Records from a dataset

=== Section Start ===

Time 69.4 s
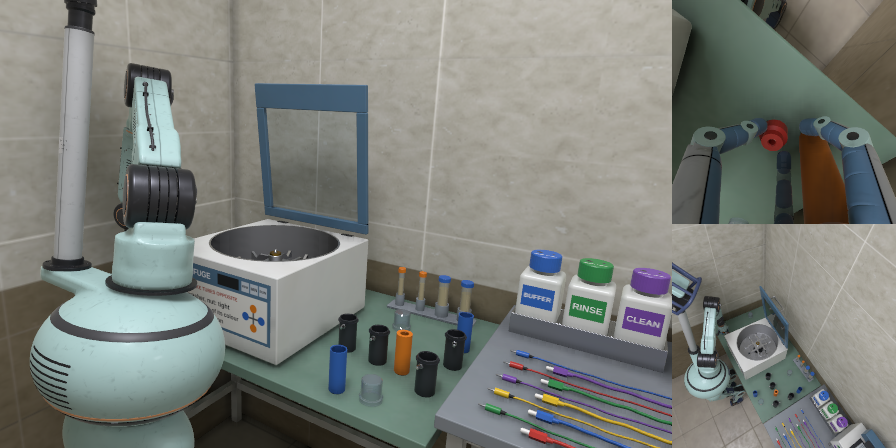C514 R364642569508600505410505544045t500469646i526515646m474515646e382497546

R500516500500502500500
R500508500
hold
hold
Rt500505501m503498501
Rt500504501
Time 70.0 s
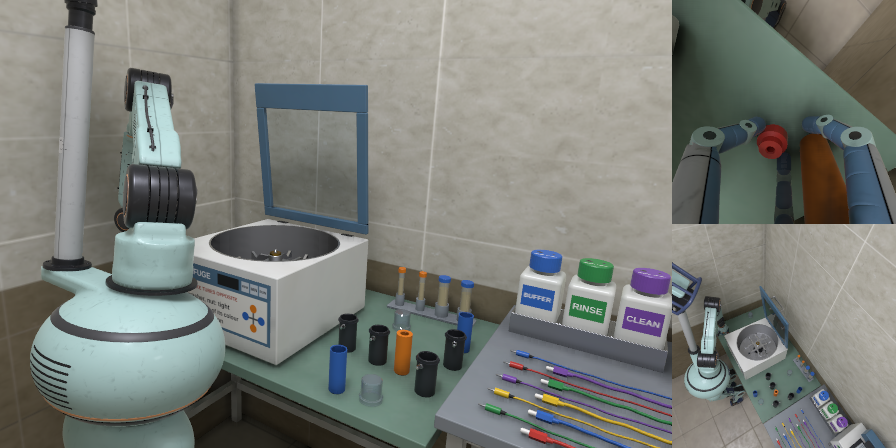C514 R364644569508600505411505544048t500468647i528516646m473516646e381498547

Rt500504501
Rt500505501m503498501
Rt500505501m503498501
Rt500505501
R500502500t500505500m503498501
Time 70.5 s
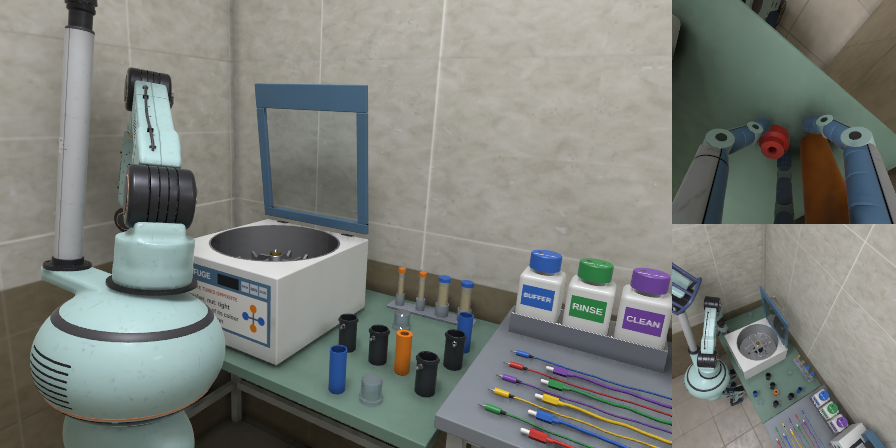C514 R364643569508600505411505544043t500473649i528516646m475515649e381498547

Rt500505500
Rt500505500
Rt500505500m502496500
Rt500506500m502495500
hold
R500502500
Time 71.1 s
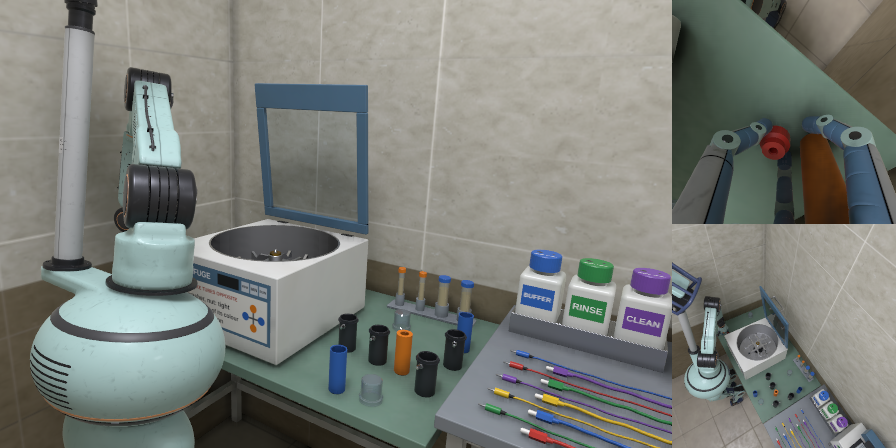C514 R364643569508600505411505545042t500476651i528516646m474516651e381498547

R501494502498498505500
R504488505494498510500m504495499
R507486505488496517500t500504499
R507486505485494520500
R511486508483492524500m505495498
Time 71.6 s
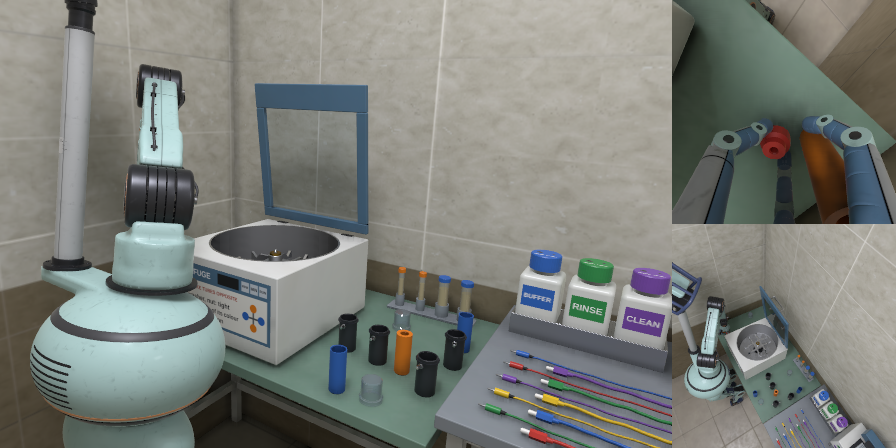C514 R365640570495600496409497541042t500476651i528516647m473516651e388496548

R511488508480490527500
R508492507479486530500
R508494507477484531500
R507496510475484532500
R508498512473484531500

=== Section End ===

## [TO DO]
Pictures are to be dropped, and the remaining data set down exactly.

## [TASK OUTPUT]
Time 69.4 s
C514 R364642569508600505410505544045t500469646i526515646m474515646e382497546

R500516500500502500500
R500508500
hold
hold
Rt500505501m503498501
Rt500504501
Time 70.0 s
C514 R364644569508600505411505544048t500468647i528516646m473516646e381498547

Rt500504501
Rt500505501m503498501
Rt500505501m503498501
Rt500505501
R500502500t500505500m503498501
Time 70.5 s
C514 R364643569508600505411505544043t500473649i528516646m475515649e381498547

Rt500505500
Rt500505500
Rt500505500m502496500
Rt500506500m502495500
hold
R500502500
Time 71.1 s
C514 R364643569508600505411505545042t500476651i528516646m474516651e381498547

R501494502498498505500
R504488505494498510500m504495499
R507486505488496517500t500504499
R507486505485494520500
R511486508483492524500m505495498
Time 71.6 s
C514 R365640570495600496409497541042t500476651i528516647m473516651e388496548

R511488508480490527500
R508492507479486530500
R508494507477484531500
R507496510475484532500
R508498512473484531500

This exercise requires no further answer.